I wanted to shake the shit out of myself, I knew so much better.  I was an alcoholic for years, my grandpa has been addicted to Lortab for over 20 years, I’ve had two cousins commit suicide because of addiction, and I dated a heroin addict for 5 years!  Addiction runs so very deeply in my veins.  I knew so much better and I also knew exactly the road this was leading down.  I hated myself yet I couldn’t stop.  That euphoria, the build-up, the anticipation of taking the pill, the act of swallowing, snorting, and the relief!  Oh the glorious relief.  So numb, so incredibly numb and released from my emotions and my internal denial and pain.  The narcotic addiction lasted four months and I didn’t tell a single sole.

But I also knew I needed help.  I was so incredibly aware that the pills were just masking my anxiety and I was committed to dealing, for the first time ever, with the source.  I knew the anxiety I was feeling was not normal.  I went to the doctor and worked with an incredible Physician who prescribed me the right medication and helped stabilize me on an antidepressant which calmed me enough to seek treatment.  Then I embarked upon an entire year of therapy.  With the assistance of my doctor, therapist, family, Brene Brown and her amazing writing and most importantly my heavenly father I have come so far.  It has been the hardest year of my life by far.  But I survived it and I am okay.  I am still healing and piecing my puzzle back together one little piece at a time but I’m slowly learning to love myself, forgive myself and move forward.  I’m tapering off of my medication slowly and with the help of professionals and so excited to live life free of restraint.  I will never live completely free of an eating disorder.  Eating disorders are hard, really hard, and I truly do not wish an eating disorder upon my worst enemy.  But I will live in remission and free of chemical addiction. I will continue to work on myself.  There is no finish line for the remission journey I am on and it’s not a race.

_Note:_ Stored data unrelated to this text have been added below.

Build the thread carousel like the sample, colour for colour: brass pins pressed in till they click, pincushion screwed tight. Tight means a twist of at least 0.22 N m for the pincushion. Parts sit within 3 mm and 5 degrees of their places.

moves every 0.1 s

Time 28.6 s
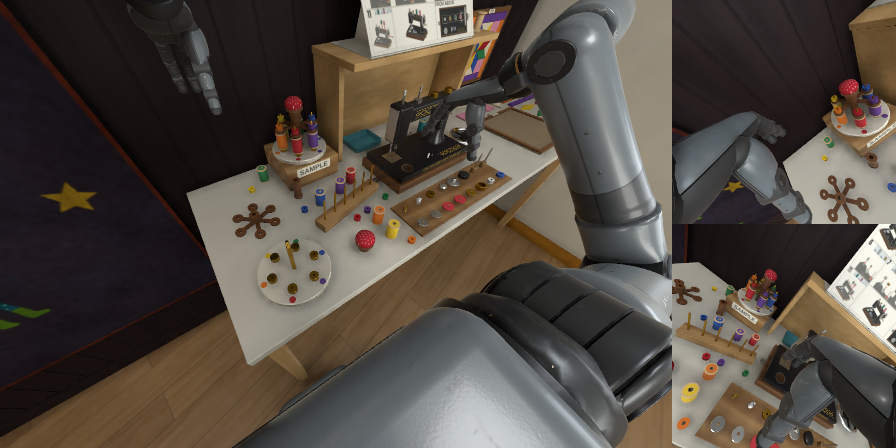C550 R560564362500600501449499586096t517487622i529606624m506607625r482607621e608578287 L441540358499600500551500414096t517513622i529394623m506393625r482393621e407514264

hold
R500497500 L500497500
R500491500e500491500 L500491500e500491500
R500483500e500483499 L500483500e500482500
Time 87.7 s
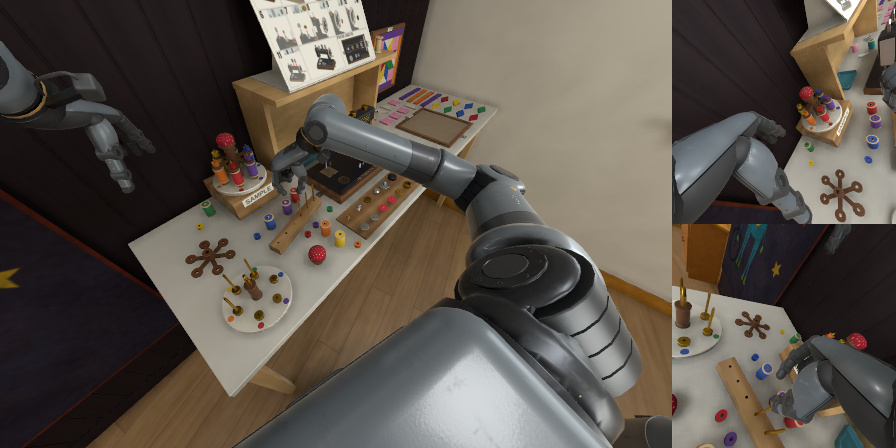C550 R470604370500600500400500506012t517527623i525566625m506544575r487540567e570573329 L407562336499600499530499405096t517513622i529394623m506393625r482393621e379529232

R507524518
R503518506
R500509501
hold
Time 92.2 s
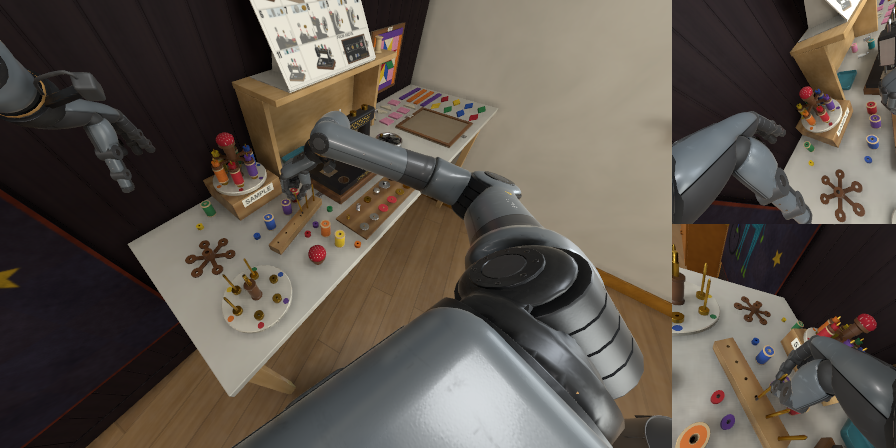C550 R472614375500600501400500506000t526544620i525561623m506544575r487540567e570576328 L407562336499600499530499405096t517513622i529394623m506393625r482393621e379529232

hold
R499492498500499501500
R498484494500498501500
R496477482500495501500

I felt compelled to share this story today because SO MANY people live with addiction and/or mental illness.  Someone in your family, one of your friends, your neighbor, someone at your work, or maybe it’s even you.  Don’t judge them.  Just accept them, love them, and support them.  Most importantly let’s take a stand and start talking more transparently about these realities.

When I line up in Hopkington on Monday to run the Boston Marathon it will be much different than 2012.  I will not be running for a time on the clock.  I won’t really care much about what place I take or how well I execute my plan. 

I will meet up and run the race with my good friend Becca.  I will run with a renewed purpose.  I will run for recovery.  I will run for me, I will run for Trevor, I will run for all those out there who have overcome addiction.  I will run for those who are fighting right now, and I will run for those that have lost the fight.

And I leave you with inspiration from Cinderella – Have courage and be kind.  This post has taken me a lot of courage and I hope I can continue to lead by example and have courage and be kind.  If that is all I achieve in this lifetime that will be enough.